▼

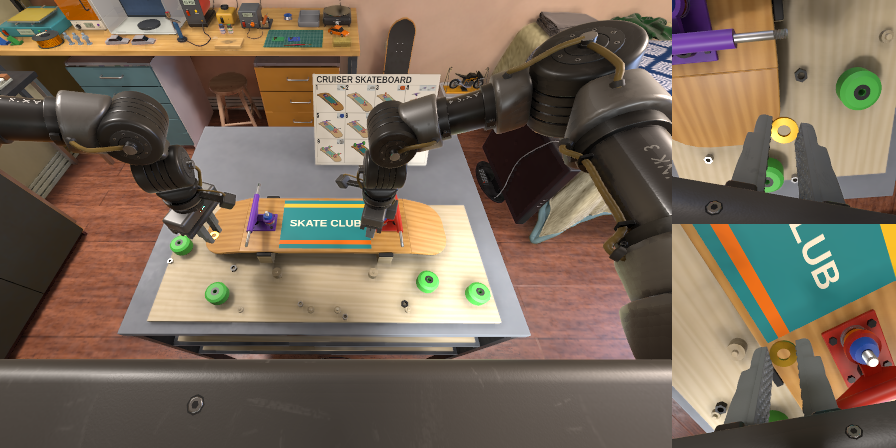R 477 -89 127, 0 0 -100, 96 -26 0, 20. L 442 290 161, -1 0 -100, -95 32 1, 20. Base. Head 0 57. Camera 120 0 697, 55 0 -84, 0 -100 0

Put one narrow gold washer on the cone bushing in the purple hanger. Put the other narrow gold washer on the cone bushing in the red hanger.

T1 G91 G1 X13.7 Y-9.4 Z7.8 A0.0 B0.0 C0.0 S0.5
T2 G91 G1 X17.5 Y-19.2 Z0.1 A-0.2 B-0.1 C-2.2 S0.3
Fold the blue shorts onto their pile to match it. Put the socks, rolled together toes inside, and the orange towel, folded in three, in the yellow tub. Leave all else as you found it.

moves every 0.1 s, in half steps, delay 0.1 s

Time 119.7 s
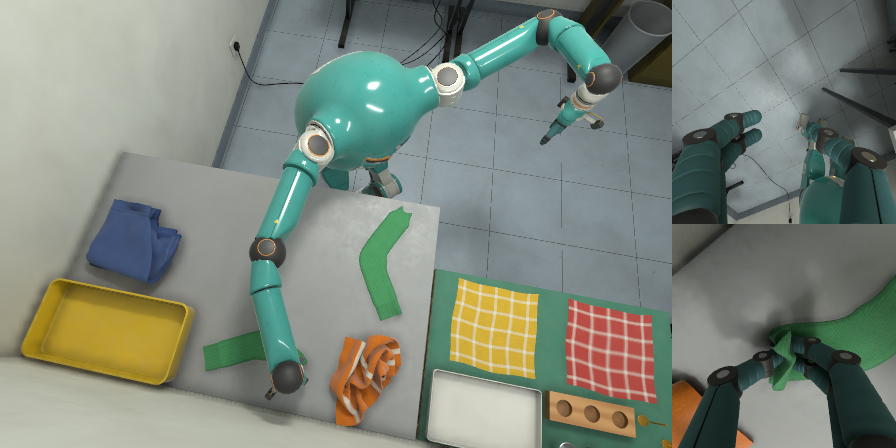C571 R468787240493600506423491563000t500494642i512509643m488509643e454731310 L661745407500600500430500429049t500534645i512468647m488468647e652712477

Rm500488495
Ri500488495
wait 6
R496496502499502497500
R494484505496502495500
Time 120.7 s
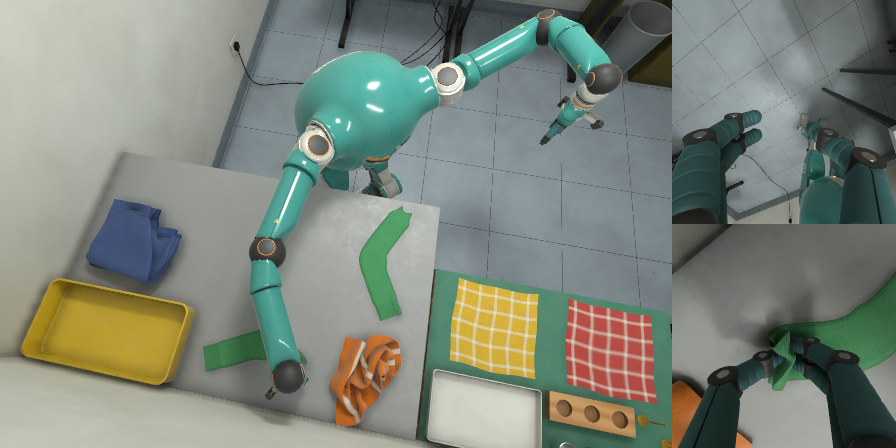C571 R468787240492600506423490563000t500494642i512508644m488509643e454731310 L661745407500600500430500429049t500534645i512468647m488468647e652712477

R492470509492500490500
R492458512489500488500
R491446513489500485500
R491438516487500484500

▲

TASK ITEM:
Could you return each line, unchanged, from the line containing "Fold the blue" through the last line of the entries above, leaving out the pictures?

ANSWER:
Fold the blue shorts onto their pile to match it. Put the socks, rolled together toes inside, and the orange towel, folded in three, in the yellow tub. Leave all else as you found it.

moves every 0.1 s, in half steps, delay 0.1 s

Time 119.7 s
C571 R468787240493600506423491563000t500494642i512509643m488509643e454731310 L661745407500600500430500429049t500534645i512468647m488468647e652712477

Rm500488495
Ri500488495
wait 6
R496496502499502497500
R494484505496502495500
Time 120.7 s
C571 R468787240492600506423490563000t500494642i512508644m488509643e454731310 L661745407500600500430500429049t500534645i512468647m488468647e652712477

R492470509492500490500
R492458512489500488500
R491446513489500485500
R491438516487500484500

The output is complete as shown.